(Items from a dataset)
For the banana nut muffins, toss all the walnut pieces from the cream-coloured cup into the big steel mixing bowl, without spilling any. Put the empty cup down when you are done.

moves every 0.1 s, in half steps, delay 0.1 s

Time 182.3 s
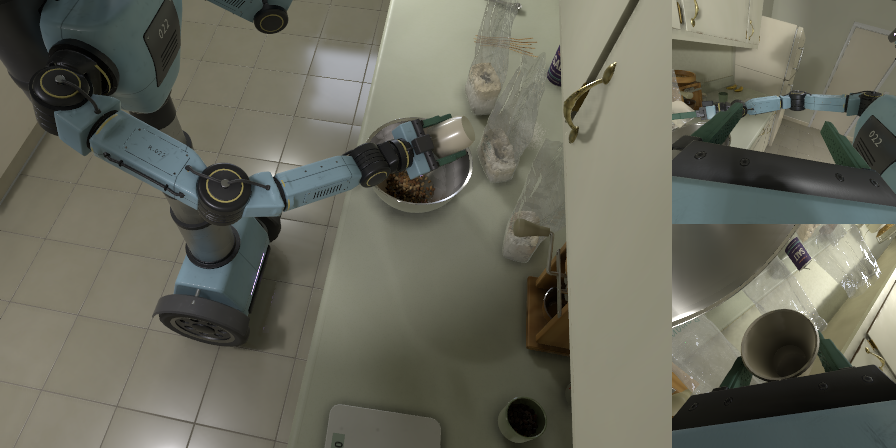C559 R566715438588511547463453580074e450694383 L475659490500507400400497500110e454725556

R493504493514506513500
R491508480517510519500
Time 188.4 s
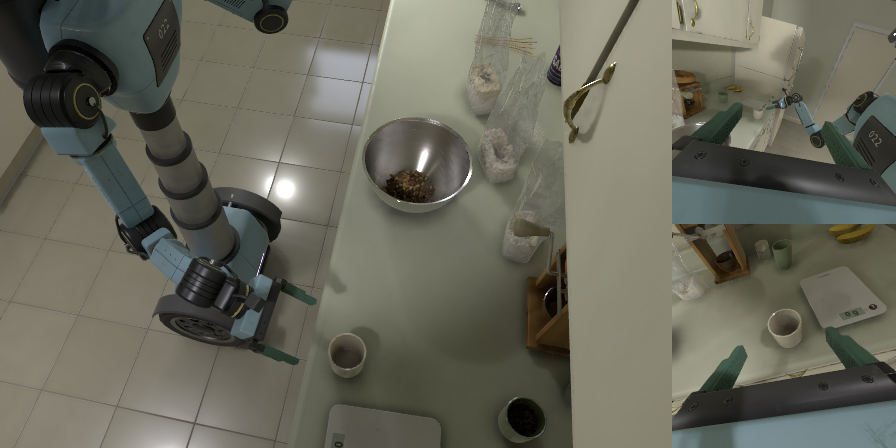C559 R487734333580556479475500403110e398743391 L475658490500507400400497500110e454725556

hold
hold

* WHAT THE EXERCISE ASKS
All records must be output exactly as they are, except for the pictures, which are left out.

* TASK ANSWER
For the banana nut muffins, toss all the walnut pieces from the cream-coloured cup into the big steel mixing bowl, without spilling any. Put the empty cup down when you are done.

moves every 0.1 s, in half steps, delay 0.1 s

Time 182.3 s
C559 R566715438588511547463453580074e450694383 L475659490500507400400497500110e454725556

R493504493514506513500
R491508480517510519500
Time 188.4 s
C559 R487734333580556479475500403110e398743391 L475658490500507400400497500110e454725556

hold
hold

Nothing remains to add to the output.